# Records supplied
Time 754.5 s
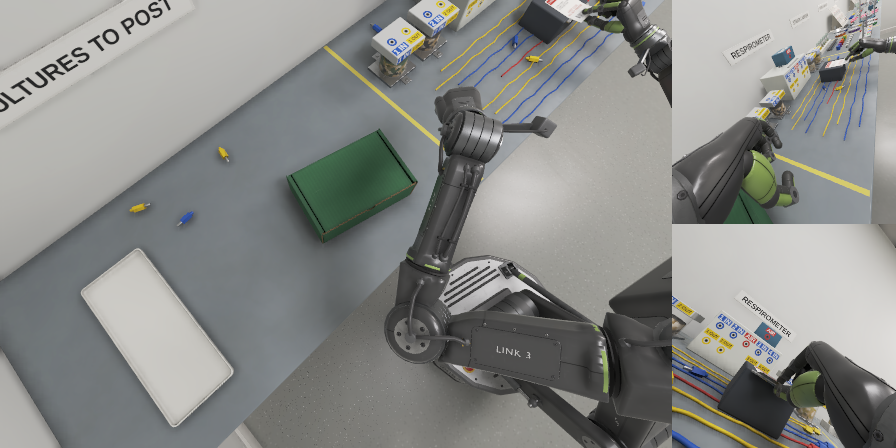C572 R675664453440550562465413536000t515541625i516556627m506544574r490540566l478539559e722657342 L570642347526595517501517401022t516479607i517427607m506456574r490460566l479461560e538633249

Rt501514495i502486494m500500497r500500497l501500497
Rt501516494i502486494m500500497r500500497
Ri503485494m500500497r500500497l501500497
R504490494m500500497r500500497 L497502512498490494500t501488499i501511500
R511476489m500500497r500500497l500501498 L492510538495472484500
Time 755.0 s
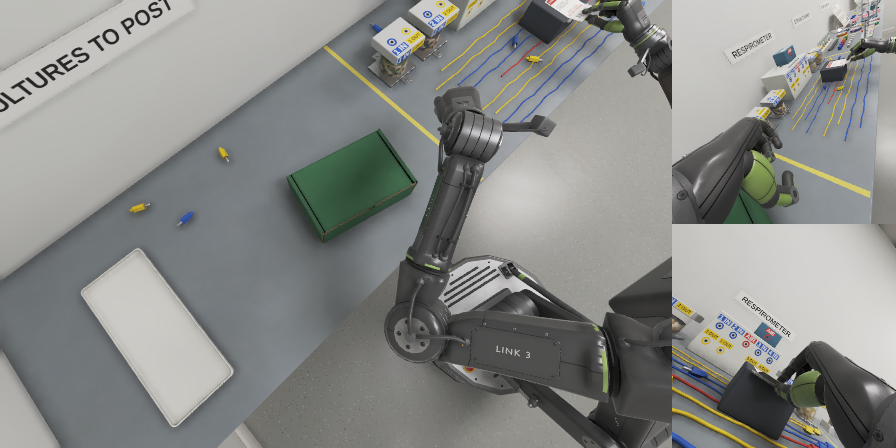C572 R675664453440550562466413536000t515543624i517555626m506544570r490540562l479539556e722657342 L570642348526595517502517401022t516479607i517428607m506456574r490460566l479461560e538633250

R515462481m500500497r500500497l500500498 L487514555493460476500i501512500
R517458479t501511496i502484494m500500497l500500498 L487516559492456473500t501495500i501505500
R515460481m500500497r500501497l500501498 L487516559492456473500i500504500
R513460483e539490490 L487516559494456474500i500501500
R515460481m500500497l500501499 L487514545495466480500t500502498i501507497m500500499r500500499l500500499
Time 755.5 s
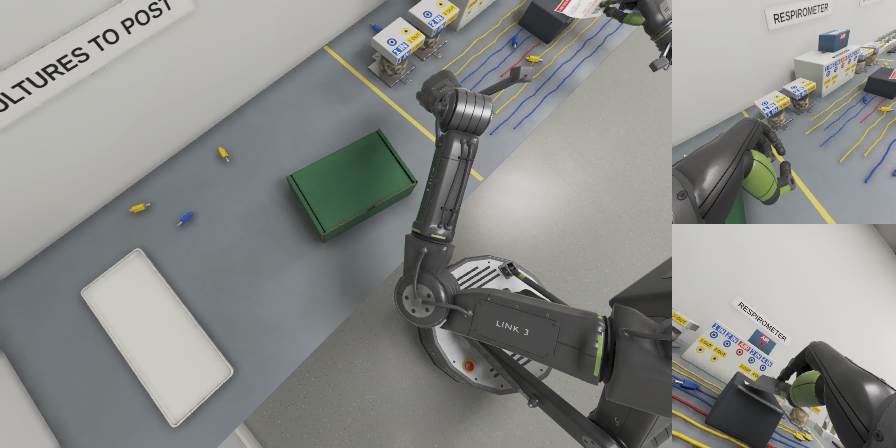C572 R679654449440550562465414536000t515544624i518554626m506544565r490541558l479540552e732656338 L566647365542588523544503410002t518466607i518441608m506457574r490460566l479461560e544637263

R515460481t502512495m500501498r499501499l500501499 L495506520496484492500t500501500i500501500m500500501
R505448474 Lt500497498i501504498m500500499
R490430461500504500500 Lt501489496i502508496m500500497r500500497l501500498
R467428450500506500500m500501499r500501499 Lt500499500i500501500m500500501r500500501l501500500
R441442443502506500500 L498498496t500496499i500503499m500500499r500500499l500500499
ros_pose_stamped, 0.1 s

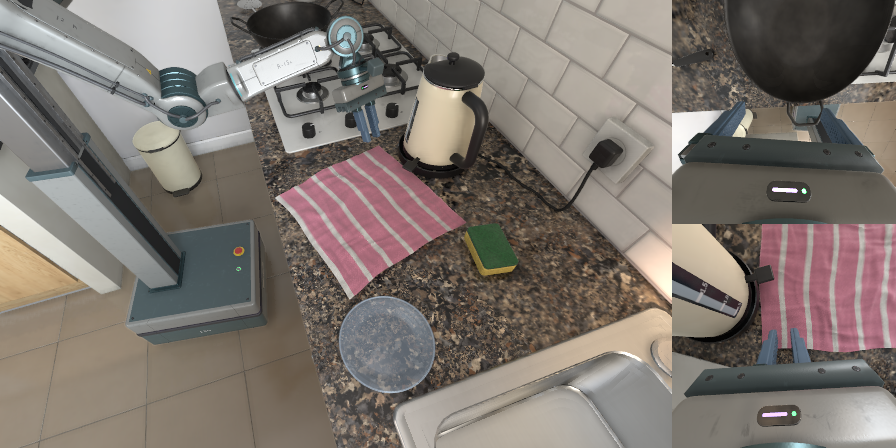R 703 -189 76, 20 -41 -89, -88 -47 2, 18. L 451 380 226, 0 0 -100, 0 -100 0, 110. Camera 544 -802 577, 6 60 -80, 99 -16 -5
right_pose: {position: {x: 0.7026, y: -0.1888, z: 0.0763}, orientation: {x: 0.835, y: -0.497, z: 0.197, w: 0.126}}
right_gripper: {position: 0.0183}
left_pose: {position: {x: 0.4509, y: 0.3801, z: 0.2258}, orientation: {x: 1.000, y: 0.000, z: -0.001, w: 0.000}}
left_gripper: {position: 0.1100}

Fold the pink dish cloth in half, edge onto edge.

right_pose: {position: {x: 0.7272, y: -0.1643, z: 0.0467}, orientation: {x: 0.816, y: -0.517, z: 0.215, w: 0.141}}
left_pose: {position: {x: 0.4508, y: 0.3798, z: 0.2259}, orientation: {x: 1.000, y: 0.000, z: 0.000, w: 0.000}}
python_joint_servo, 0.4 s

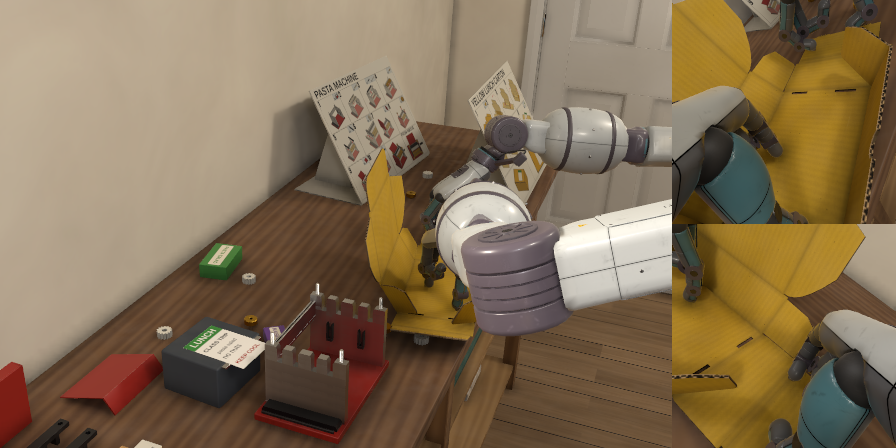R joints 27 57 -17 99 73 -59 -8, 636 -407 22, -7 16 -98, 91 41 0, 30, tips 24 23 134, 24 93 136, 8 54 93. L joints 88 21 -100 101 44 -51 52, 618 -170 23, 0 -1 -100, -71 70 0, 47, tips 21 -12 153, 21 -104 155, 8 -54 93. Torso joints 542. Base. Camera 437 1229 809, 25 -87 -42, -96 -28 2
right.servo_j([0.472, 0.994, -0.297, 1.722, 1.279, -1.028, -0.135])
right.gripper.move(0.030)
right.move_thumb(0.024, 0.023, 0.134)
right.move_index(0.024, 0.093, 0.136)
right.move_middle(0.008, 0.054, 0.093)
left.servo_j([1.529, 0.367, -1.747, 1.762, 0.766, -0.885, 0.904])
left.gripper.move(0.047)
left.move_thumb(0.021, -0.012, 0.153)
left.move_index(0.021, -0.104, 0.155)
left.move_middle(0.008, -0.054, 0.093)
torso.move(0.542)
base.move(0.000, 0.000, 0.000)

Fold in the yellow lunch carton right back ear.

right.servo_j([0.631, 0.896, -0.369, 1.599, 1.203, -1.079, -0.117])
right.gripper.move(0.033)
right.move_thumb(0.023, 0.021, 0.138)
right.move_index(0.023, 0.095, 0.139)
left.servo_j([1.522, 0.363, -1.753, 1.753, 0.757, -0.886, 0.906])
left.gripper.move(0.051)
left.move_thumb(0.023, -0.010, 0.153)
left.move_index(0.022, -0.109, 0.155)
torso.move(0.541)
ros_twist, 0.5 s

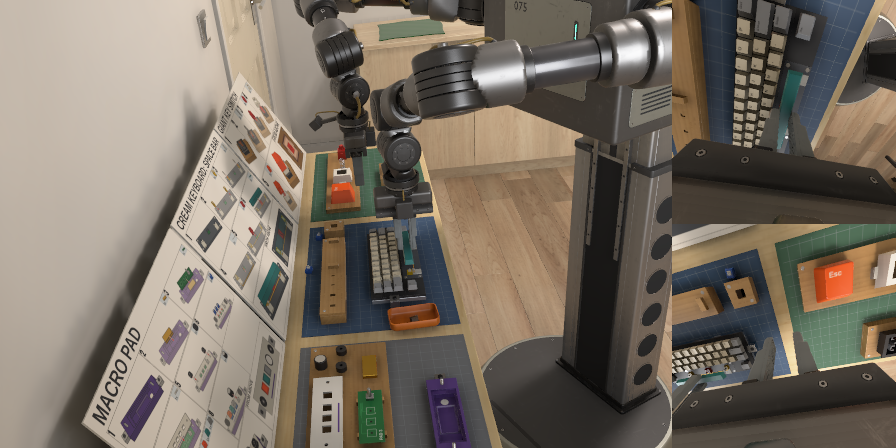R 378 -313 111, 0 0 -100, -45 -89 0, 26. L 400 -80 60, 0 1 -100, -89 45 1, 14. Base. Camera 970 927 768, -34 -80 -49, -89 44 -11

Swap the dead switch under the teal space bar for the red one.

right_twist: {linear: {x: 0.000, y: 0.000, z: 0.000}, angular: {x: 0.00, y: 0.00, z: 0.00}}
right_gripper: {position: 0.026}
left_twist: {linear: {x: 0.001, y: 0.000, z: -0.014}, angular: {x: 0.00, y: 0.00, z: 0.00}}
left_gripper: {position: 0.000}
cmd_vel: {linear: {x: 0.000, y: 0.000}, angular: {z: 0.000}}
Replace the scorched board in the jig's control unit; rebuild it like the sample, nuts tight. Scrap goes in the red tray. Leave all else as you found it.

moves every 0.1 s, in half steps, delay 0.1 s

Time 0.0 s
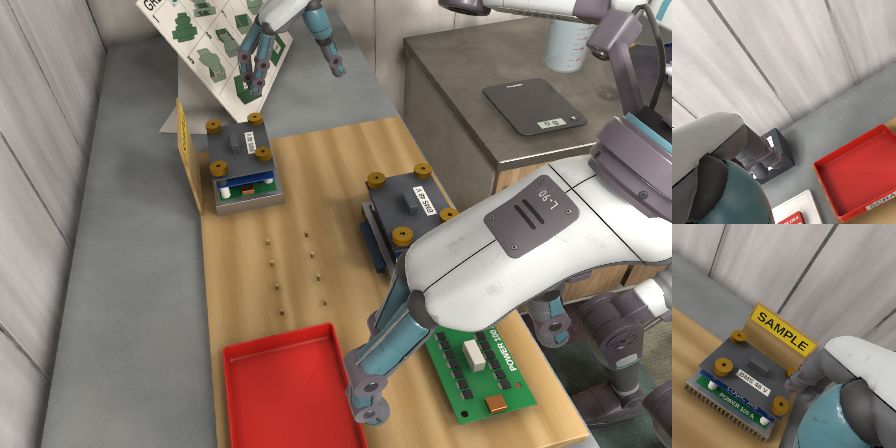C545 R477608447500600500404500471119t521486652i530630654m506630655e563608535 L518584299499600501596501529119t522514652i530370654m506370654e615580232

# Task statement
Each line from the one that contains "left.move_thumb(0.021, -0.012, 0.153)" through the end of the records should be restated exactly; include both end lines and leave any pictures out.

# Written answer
left.move_thumb(0.021, -0.012, 0.153)
left.move_index(0.021, -0.104, 0.155)
left.move_middle(0.008, -0.054, 0.093)
torso.move(0.542)
base.move(0.000, 0.000, 0.000)

Fold in the yellow lunch carton right back ear.

right.servo_j([0.631, 0.896, -0.369, 1.599, 1.203, -1.079, -0.117])
right.gripper.move(0.033)
right.move_thumb(0.023, 0.021, 0.138)
right.move_index(0.023, 0.095, 0.139)
left.servo_j([1.522, 0.363, -1.753, 1.753, 0.757, -0.886, 0.906])
left.gripper.move(0.051)
left.move_thumb(0.023, -0.010, 0.153)
left.move_index(0.022, -0.109, 0.155)
torso.move(0.541)
ros_twist, 0.5 s

R 378 -313 111, 0 0 -100, -45 -89 0, 26. L 400 -80 60, 0 1 -100, -89 45 1, 14. Base. Camera 970 927 768, -34 -80 -49, -89 44 -11

Swap the dead switch under the teal space bar for the red one.

right_twist: {linear: {x: 0.000, y: 0.000, z: 0.000}, angular: {x: 0.00, y: 0.00, z: 0.00}}
right_gripper: {position: 0.026}
left_twist: {linear: {x: 0.001, y: 0.000, z: -0.014}, angular: {x: 0.00, y: 0.00, z: 0.00}}
left_gripper: {position: 0.000}
cmd_vel: {linear: {x: 0.000, y: 0.000}, angular: {z: 0.000}}
Replace the scorched board in the jig's control unit; rebuild it like the sample, nuts tight. Scrap goes in the red tray. Leave all else as you found it.

moves every 0.1 s, in half steps, delay 0.1 s

Time 0.0 s
C545 R477608447500600500404500471119t521486652i530630654m506630655e563608535 L518584299499600501596501529119t522514652i530370654m506370654e615580232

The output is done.